There were telepathic nodes here so Paul plugged into one to figure out his location. He was still in the park complex, but back near the hangar where he’d arrived.
“How the hell did you do that?” he whispered, addressing whoever had designed this place. Fortunately he was near a cafeteria, so he headed there and ate three plates full of foodstuffs before reluctantly leaving on a transport back to Atlantis. He wanted to stay and explore that valley, but he’d played hooky long enough…which turned out to be a whopping 13 hours once he got back in range of a telepathic clock.
He could have sworn it was no more than 4. Paul had lost track of time, something that hadn’t happened in millennia. How could something so simple be so jarring? He didn’t like miscalculating so much, and wondered if his own sense of time had been hampered by having computer access at mind’s reach constantly onboard the Excalibur, but he didn’t regret the experience. It had been freeing in a reckless way, and Paul found he had needed that. Why, he wasn’t so sure, but his mojo must have been lulled into a false state over the years, because he was flaking off rust like he’d been in stasis unable to do anything but sit and wait.
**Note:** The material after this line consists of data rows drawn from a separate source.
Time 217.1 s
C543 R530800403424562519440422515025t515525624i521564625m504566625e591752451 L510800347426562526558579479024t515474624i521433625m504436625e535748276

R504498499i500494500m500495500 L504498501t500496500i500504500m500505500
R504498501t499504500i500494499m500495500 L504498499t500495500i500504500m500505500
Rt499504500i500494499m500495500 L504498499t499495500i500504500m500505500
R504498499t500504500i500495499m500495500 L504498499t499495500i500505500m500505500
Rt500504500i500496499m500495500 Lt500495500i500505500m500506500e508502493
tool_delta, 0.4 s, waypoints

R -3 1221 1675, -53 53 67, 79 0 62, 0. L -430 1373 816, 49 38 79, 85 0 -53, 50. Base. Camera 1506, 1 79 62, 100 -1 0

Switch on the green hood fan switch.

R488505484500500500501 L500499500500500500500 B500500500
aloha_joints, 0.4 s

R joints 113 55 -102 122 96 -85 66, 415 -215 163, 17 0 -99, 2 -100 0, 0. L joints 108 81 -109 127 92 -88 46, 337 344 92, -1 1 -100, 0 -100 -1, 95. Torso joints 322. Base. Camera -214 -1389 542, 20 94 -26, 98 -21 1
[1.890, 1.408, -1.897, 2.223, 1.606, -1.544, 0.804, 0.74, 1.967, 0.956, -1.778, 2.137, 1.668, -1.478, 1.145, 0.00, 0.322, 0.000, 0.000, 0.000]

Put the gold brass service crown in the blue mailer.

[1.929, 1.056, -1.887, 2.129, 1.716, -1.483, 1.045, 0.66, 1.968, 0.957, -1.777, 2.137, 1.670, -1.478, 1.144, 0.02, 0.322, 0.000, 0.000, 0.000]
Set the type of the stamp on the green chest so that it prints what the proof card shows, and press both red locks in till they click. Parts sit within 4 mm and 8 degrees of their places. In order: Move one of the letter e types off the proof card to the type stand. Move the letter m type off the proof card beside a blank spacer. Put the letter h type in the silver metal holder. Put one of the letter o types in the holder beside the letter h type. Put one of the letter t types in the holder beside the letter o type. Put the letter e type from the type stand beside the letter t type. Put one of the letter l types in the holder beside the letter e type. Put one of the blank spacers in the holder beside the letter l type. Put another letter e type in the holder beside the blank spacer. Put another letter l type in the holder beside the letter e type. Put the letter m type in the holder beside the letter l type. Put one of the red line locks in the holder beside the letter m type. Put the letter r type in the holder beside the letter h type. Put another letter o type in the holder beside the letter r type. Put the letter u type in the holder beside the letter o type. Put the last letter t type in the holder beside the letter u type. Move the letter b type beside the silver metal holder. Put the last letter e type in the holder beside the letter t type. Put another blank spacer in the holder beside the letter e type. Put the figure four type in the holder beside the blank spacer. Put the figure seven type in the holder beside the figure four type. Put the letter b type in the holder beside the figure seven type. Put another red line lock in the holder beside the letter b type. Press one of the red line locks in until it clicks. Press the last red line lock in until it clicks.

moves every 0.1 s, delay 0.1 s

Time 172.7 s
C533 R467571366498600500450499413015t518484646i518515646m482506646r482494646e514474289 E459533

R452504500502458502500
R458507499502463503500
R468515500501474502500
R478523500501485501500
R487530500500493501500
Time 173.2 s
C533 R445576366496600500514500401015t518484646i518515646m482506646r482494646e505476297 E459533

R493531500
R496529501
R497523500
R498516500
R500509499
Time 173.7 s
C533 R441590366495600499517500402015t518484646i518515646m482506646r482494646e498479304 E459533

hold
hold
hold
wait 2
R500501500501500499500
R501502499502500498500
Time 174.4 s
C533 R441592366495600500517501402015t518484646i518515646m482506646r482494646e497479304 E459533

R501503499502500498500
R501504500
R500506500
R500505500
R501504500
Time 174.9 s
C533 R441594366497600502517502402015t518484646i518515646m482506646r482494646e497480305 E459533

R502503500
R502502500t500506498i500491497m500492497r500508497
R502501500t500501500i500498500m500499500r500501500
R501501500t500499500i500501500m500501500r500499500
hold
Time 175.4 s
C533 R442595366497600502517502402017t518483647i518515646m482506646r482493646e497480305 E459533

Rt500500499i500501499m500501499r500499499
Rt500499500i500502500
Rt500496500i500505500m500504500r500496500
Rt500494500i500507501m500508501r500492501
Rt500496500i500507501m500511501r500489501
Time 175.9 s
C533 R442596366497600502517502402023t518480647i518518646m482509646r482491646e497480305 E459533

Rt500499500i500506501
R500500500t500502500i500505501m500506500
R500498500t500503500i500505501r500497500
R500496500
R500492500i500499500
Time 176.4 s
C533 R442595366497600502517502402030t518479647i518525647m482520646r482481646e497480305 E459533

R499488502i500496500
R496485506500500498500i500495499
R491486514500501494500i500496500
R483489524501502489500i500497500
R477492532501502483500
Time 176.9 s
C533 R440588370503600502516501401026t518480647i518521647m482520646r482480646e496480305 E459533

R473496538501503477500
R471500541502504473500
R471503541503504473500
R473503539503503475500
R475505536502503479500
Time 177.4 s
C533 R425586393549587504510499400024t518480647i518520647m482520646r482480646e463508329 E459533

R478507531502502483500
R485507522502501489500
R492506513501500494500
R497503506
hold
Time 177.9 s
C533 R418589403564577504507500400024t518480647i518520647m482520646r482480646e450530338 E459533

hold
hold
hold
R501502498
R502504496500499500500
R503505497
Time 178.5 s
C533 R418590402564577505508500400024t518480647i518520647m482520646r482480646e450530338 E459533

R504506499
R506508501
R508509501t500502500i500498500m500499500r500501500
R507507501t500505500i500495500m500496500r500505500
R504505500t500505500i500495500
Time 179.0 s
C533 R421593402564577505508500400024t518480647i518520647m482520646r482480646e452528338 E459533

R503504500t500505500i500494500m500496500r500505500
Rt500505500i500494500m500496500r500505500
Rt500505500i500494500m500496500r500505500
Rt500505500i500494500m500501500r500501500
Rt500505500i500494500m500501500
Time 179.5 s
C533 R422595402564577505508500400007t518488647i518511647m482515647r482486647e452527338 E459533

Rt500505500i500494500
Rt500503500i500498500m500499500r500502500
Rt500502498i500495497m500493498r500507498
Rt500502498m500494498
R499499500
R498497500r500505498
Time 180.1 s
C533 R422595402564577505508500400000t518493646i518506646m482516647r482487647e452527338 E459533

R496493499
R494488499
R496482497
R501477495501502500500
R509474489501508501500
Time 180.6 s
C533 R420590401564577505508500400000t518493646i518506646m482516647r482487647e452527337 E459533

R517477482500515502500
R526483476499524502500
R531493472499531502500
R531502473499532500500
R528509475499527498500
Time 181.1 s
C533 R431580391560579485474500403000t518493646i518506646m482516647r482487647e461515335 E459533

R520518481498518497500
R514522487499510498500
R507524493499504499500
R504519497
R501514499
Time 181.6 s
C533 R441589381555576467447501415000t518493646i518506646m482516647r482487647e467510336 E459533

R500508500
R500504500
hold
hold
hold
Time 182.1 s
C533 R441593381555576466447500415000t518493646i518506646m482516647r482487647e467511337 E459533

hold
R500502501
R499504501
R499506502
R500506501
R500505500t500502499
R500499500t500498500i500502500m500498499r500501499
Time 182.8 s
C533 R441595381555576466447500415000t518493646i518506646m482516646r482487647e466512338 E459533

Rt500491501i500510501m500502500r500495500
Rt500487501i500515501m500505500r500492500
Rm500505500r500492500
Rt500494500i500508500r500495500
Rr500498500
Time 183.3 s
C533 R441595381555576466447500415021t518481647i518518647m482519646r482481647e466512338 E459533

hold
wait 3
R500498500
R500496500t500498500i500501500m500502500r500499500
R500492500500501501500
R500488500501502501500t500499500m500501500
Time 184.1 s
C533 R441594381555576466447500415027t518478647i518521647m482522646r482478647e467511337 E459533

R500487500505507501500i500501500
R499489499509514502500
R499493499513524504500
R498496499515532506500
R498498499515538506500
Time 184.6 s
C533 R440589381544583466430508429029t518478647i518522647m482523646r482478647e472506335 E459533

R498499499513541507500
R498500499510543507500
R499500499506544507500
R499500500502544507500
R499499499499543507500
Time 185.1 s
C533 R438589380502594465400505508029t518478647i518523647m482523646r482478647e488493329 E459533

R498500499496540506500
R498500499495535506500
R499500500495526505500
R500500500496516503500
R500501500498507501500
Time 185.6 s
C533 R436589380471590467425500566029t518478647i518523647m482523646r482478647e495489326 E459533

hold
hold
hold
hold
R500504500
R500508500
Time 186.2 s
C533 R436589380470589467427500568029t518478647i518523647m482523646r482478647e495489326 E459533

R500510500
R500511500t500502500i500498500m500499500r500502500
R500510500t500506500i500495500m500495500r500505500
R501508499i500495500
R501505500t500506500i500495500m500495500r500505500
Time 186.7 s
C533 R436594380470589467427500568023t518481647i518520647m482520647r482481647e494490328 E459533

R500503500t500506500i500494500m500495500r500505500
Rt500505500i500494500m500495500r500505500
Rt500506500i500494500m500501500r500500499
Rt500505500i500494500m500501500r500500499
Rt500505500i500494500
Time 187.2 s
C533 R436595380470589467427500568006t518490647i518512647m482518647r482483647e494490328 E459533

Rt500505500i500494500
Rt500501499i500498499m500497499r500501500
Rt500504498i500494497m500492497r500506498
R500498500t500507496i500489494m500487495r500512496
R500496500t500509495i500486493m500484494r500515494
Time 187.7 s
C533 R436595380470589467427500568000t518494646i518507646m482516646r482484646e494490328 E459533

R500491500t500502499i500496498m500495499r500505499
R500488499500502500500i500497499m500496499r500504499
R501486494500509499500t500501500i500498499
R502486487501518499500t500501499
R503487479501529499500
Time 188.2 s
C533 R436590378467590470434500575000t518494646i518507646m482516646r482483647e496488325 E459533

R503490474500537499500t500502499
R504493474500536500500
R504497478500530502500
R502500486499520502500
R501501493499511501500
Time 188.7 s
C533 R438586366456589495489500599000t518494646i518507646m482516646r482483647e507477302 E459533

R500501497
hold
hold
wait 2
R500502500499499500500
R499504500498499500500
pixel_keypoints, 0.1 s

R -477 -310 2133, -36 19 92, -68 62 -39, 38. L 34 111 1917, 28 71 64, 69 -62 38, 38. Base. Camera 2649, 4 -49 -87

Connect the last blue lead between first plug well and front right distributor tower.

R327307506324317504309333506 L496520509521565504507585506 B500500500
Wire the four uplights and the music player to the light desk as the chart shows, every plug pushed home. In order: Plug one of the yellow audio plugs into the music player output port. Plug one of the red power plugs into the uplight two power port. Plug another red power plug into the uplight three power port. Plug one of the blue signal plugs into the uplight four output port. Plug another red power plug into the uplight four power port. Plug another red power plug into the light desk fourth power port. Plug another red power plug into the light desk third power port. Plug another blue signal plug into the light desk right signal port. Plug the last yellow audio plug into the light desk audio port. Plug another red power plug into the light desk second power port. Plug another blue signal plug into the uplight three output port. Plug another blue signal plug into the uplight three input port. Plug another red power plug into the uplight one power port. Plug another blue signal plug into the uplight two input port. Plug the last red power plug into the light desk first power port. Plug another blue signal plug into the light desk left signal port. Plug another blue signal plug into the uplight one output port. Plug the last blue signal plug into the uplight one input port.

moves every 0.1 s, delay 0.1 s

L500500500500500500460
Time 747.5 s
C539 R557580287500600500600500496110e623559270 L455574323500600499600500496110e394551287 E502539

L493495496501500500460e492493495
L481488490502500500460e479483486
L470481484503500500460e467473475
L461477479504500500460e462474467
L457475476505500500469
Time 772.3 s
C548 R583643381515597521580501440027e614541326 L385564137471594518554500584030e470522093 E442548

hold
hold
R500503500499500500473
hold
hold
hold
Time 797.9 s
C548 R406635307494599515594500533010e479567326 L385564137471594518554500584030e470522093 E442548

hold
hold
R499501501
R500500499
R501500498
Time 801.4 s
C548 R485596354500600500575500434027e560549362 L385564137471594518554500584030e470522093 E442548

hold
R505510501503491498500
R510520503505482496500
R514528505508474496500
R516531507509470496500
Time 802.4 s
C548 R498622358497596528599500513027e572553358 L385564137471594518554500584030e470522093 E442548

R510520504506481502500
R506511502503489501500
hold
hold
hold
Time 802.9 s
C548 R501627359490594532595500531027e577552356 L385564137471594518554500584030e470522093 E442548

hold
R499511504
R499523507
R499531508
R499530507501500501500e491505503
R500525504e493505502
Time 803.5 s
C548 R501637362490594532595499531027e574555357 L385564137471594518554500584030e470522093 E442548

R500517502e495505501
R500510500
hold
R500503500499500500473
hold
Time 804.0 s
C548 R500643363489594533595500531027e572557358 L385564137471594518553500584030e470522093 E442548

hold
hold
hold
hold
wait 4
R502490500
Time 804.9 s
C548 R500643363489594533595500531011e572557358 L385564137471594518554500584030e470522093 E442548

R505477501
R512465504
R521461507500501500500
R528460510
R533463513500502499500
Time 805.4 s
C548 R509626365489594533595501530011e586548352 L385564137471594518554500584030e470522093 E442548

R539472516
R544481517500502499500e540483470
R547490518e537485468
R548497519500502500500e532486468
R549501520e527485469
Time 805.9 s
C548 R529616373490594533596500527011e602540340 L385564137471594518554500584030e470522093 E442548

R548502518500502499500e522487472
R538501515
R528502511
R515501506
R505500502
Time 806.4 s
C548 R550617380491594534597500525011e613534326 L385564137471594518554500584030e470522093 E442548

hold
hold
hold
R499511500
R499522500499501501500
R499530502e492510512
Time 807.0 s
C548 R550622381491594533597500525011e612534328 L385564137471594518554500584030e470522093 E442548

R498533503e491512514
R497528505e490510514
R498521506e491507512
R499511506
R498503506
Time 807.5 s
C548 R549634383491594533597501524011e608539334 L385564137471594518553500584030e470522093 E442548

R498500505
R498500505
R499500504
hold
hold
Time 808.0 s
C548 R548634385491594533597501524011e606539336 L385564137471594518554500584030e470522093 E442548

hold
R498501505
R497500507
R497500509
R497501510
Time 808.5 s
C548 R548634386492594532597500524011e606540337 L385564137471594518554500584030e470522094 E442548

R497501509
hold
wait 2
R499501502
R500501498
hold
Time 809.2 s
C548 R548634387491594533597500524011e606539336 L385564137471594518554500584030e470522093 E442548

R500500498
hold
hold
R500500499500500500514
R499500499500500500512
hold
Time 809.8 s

Which didn’t make sense, for he’d been constantly active onboard his ship. His Saiyan genetics wouldn’t let him be lazy, and even now he was craving a workout, but his mind was another matter. Wilson recognized something in him that Paul had missed, or at least missed the severity off.
He was off his game, and he didn’t remember slipping. Which was the most troublesome part of it.
When he got back to Atlantis he didn’t go back to Wilson to get his stuff or have a long chat. Instead he went straight to Davis’s office to check in, finding the Director sitting behind his all too familiar glass desk with his back to the panoramic window that stretched the entire perimeter of the tower-top office that gave him a view of the entire city and the ocean beyond.